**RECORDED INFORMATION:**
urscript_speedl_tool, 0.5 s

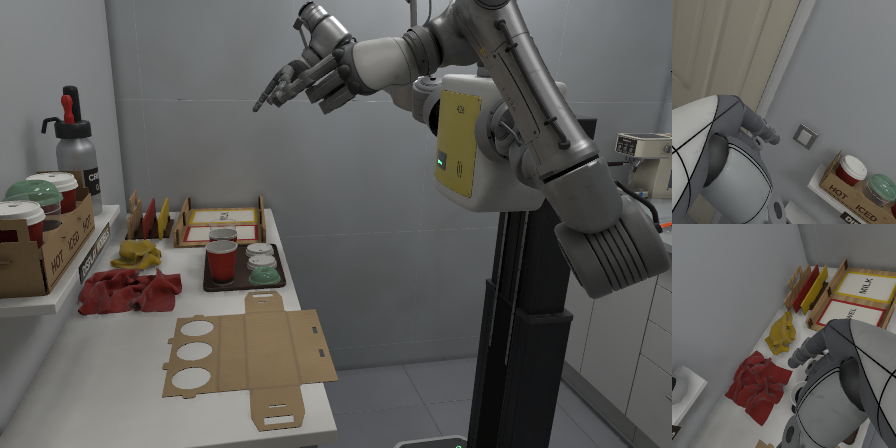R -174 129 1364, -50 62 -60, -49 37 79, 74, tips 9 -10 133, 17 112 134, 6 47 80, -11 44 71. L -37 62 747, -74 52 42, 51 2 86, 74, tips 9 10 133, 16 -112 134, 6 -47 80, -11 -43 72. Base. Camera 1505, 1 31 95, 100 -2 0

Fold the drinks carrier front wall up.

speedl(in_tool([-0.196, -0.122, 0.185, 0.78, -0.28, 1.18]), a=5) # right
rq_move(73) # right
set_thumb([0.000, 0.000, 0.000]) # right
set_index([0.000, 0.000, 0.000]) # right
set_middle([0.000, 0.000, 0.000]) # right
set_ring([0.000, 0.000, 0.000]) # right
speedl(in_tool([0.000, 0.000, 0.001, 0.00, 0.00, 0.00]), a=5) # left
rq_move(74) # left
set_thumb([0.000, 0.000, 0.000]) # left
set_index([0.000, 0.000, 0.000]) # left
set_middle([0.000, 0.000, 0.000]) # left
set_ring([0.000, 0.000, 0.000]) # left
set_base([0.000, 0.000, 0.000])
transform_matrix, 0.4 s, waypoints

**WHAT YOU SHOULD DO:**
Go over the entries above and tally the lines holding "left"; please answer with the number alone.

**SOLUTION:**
6